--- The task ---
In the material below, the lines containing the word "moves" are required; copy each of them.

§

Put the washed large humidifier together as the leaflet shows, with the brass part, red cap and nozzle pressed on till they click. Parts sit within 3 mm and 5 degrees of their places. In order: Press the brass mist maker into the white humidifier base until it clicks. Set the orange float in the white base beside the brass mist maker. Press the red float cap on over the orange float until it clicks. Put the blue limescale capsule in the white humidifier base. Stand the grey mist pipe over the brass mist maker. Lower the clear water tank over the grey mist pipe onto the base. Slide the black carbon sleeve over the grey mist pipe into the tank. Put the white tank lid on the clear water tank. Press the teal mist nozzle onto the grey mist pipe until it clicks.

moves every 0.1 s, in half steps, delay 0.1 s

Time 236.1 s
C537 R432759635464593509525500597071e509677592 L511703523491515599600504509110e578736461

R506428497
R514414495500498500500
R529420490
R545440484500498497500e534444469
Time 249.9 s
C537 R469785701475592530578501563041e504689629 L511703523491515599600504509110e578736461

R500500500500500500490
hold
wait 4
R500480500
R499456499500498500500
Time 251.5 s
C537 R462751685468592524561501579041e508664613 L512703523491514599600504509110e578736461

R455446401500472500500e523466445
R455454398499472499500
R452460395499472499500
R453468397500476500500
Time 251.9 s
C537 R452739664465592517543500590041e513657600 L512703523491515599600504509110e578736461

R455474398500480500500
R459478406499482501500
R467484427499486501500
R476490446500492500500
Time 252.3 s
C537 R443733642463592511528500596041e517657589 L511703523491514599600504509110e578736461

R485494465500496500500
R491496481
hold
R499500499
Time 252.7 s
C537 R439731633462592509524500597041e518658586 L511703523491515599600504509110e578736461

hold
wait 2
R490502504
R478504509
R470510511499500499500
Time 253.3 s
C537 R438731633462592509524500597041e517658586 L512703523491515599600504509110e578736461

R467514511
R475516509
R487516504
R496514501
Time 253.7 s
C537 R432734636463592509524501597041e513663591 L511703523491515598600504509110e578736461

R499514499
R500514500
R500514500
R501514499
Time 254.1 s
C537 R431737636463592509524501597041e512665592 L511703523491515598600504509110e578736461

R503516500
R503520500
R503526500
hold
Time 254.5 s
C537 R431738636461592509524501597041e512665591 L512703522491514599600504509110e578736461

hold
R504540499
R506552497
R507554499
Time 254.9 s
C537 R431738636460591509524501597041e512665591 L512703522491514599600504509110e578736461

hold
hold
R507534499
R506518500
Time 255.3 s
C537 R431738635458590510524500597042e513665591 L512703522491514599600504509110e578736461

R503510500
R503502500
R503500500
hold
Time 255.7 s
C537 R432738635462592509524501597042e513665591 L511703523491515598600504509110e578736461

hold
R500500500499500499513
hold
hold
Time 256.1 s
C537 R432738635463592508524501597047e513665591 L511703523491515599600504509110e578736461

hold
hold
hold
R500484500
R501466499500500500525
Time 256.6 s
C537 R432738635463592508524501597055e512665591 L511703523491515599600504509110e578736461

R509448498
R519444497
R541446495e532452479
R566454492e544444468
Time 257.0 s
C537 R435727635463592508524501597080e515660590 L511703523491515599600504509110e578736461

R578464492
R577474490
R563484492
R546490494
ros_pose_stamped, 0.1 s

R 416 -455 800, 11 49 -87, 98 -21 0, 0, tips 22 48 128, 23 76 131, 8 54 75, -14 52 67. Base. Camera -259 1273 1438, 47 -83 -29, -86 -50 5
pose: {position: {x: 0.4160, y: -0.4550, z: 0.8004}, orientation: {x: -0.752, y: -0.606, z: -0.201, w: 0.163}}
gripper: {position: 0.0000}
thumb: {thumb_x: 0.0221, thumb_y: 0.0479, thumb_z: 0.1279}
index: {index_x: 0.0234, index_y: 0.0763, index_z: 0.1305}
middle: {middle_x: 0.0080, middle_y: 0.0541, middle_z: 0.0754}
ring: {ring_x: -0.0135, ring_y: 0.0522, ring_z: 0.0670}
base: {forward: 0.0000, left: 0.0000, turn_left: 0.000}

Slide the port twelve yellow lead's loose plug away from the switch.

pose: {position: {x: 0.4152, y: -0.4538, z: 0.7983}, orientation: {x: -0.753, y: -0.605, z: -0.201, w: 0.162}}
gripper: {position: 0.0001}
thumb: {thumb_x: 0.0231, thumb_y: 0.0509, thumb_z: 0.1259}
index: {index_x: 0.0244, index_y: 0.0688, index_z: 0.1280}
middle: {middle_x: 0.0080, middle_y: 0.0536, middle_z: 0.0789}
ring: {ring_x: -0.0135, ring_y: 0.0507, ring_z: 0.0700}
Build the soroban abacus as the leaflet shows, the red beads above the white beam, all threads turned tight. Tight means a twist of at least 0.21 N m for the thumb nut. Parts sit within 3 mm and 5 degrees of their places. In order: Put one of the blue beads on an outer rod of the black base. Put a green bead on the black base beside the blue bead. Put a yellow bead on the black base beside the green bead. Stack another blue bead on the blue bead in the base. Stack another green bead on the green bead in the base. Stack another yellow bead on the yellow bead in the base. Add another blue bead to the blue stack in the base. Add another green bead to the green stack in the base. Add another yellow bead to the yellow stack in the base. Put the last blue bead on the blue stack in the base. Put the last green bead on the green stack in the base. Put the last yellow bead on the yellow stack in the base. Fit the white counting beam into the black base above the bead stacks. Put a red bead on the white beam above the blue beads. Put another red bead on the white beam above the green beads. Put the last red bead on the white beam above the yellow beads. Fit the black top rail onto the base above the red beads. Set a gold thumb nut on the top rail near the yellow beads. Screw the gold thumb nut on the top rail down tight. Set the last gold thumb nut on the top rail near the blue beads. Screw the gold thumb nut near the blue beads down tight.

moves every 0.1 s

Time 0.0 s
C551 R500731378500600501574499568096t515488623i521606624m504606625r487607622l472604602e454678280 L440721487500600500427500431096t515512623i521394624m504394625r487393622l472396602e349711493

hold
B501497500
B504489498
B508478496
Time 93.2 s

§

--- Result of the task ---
moves every 0.1 s, in half steps, delay 0.1 s
moves every 0.1 s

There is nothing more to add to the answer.